Busy college football recruiting period called ‘total chaos’
The first Wednesday of February used to be the biggest day on the calendar for college football recruiting. Now it is an afterthought.
The December signing period, which is now when nearly all major prospects finalize their plans, is still relatively new but is causing enough headaches for busy coaches that many are trying to think of an alternative.
“It’s become the primary signing period for football,” American Athletic Conference Commissioner Mike Aresco said. “February is seemingly now when they plug holes. It’s a secondary thing.”
Indeed, over 95% of the nation’s top 250 high school senior prospects had signed with schools before Wednesday, according to composite rankings of recruiting sites compiled by 247Sports. That continues a trend that began as soon as the early signing period arrived in December 2017.
The difference now is that the transfer portal has made December busier than ever. The early signing period for this class began Dec. 21, a little over two weeks after the portal window opened and just as bowl games were starting.
Before the College Football Playoff championship game, Georgia’s Kirby Smart and TCU’s Sonny Dykes both called for changes to the crowded college football calendar. Smart noted the arrival of a 12-team playoff in 2024 will only make things busier.
“I think with the playoff system coming up, it’s going to be really interesting to see what happens: Are you going to be playing games while you’re trying to sign guys in the early signing period in December?” Smart said. “It’s gotten more competitive than ever.”
Southeastern Conference Commissioner Greg Sankey, who was critical of the early signing period when it first took effect, has said it should be moved to clear up that December schedule.
Todd Berry, the executive director of the American Football Coaches Association, said a “high majority” of coaches have recommended moving it. Berry said coaches like having an early signing period but want it at a different time.
“I think everyone right now knows this is ridiculous,” Berry said. “Where we’re at right now is total chaos. The whole college enterprise is in total chaos right now – and it gets worse every year.”
The question is exactly where to move it.
Berry suggested having the early signing period shortly after the end of the regular season so that it doesn’t come at the same time teams are making bowl trips and signing transfers. The most recent portal window was open from Dec. 5 to Jan. 19.
“This is in discussion phase, but (coaches) would maybe like to have one weekend to bring in high school players and then have the signing date just after that,” Berry said.
Aresco said he hadn’t polled conference coaches on the issue yet but suggested having the early signing period after the playoff — or just eliminating it entirely.

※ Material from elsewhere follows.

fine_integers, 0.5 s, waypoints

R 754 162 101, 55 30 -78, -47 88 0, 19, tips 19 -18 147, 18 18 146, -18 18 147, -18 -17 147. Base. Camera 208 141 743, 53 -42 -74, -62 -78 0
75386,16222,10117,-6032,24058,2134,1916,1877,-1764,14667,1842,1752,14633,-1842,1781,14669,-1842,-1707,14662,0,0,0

Atlantic Coast Conference Commissioner Jim Phillips said he is inclined to keep the early signing period where it is because the other options don’t make any more sense.
Phillips noted there isn’t much support for having the signing period during the regular season. He also noted that having high school seniors and transfers finalize their decisions at the same time at least gives them a sense of what’s going on at each college they are considering.
“It’s not a hard stance,” Phillips said. “We continue to talk with other leagues. I’m talking to other commissioners about it. I know coaches are doing the same in our league. But right now there doesn’t seem to be a better alternative.”
High school coaches wouldn’t mind seeing changes.
Dan Sabella of Don Bosco Prep at Ramsey, New Jersey, said he has mixed emotions about the signing period. He’d like to see it moved earlier so prospects could get their college selection process out of the way before their senior seasons. But he acknowledged that could cause some top seniors to skip their final prep seasons, a potential consequence Berry and Phillips also mentioned.
Sabella also brought up one way in which the early signing period has made things tougher for prospects.
“It’s helped the higher-profile players but has hurt the guys who aren’t being recruited as much or who have really good senior years,” said Sabella, whose program has New Jersey’s top prospects for 2023 (Texas A&M-bound offensive lineman Chase Bisontis) and 2024 (defensive lineman Jordan Thomas). “It’s really taken away a lot from the senior year.”
Dana Zupke of Pinnacle High School in Phoenix agreed. Pinnacle has t wo of Arizona’s top three 2023 prospects in tight end Duce Robinson plus Southern California-bound offensive tackle Elijah Paige and quarterback Dylan Raiola, the nation’s No. 1 overall recruit in the 2024 class.
“If you don’t show something by your junior year, it’s really hard to get a scholarship by your senior year, I think because of the early signing date and because recruiting has been accelerated more and more,” Zupke said.
Coaches at the high school and college level both see drawbacks in having the early signing period in late December. The problem is finding a better solution.